FIG. 4A shows an embodiment of an air spring 500 that includes the “sleeve-like” bellows 300 with the fiber cords 332, etc. The air spring 500 may have the same or similar features and/or functions as the air spring 200. The air spring 500 includes different endcaps 510, 520 compared to the air spring 200. The endcap 510 includes a first mounting stud 512 and a second mounting stud 513. The second mounting stud 513 may be or include a pneumatic coupling. The pneumatic coupling of the mounting stud 513 may be the same or similar as the coupling 214 but located on the axial end of the upper endcap 510. The endcap 520 may be the same or similar as the endcap 220, but without the cavity 228.

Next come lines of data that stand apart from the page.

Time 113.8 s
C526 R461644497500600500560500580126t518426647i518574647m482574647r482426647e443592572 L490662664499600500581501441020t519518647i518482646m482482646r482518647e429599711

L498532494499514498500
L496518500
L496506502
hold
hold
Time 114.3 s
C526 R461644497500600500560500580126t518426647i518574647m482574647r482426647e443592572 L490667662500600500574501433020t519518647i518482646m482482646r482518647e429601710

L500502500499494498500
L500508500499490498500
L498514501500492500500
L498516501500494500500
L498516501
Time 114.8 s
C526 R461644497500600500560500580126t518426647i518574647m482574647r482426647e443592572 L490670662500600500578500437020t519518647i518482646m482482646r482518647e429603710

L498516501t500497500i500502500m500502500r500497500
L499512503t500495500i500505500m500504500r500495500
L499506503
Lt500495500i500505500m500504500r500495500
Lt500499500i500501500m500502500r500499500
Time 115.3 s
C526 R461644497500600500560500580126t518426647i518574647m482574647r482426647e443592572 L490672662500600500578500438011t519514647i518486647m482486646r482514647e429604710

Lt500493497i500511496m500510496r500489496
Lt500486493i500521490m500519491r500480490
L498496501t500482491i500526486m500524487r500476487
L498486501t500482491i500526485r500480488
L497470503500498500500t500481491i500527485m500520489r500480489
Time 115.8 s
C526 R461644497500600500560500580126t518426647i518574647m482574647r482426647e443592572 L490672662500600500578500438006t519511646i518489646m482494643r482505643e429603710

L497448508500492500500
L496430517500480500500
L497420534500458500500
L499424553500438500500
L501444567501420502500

FIG. 4B shows an embodiment of an air spring 501 that includes another embodiment of a bellows 600. The bellows 600 may have the same or similar features and/or functions as the bellows 300 except that it has a slightly rounded sidewall as shown. The bellows 600 may have the slightly rounded shape under zero pressure internally, under slight pressure internally, and/or under maximum internal pressure. Further, the bellows 600 has a first lobe 601 and a second lobe 602, which may be similar to the lobes described with respect to the air spring 200, except that the lobes 601, 602 extend radially beyond an outermost width or diameter of endcaps 530, 532. The endcap 530 includes a central attachment feature shown as a hole 531, which may be used for mounting the air spring to a structure. The endcap 532 includes another attachment feature which incorporates a coupling 533, such as a pneumatic coupling, which may be the same or similar as the coupling 214 but located on the axial end of the lower endcap 532.

FIG. 4C shows an embodiment of an air spring 502 that includes another embodiment of a bellows 700. The bellows 700 may have the same or similar features and/or functions as the bellows 300 with the cords 332 etc., except that the bellows 700 is a “bulge” style with a sidewall that bulges radially outward relative to the longitudinal axis. The cross-sectional shape of the bulge-style bellows 700, as taken in a plane perpendicular to the longitudinal axis defined by the bellows 700, may vary in width, e.g., diameter, along the axis. The bellows 700 may have the bulging shape under zero pressure internally, under slight pressure internally, and/or under maximum internal pressure. The air spring 502 includes an upper endcap 540 having openings 541, 542, 543, some of which may includes couplings, such as pneumatic couplings, similar to the coupling 214 but located on the axial end of the upper endcap 540.

FIGS. 4D and 4E show embodiments of air springs 503 and 504 respectively having a bellows 700 with multiple spherical bulges or bulging sections. The air spring 503 includes the bellows 700 with two bulging sections and the air spring 504 includes the bellows 700 with three bulging sections. Each of the bellows 700 may have the bulge shape as described herein. The bellows 700 is a continuous, monolithic piece of material with the bulging section separated from an adjacent bulging section by a fitting 555, such as a radial retaining ring, located between adjacent bulging sections. The plies of cords 332 may extend continuously along the axial length of the bulging sections, for example from the top of the uppermost bulging section to the bottom of the lowermost bulging section. The fitting 555 may extend annularly about an axial station located along the axial length of the bellows 700. The fitting or fittings 555 may be located such that the bulging sections have equal or approximately equal axial lengths. There may be a continuous internal air cavity between adjacent bulging sections of the bellows 700. There may be one or two of the fittings 555 as shown, or more for example in embodiments with four or more of the bulging sections. The air springs 503, 504 include the endcaps 540, 544. The internal air cavity may extend continuously from the upper endcap 540 to the lower endcap 544. In some embodiments, the bulging sections may be separate bellows attached together at the fitting(s) 555 and the respective endcaps 540, 544.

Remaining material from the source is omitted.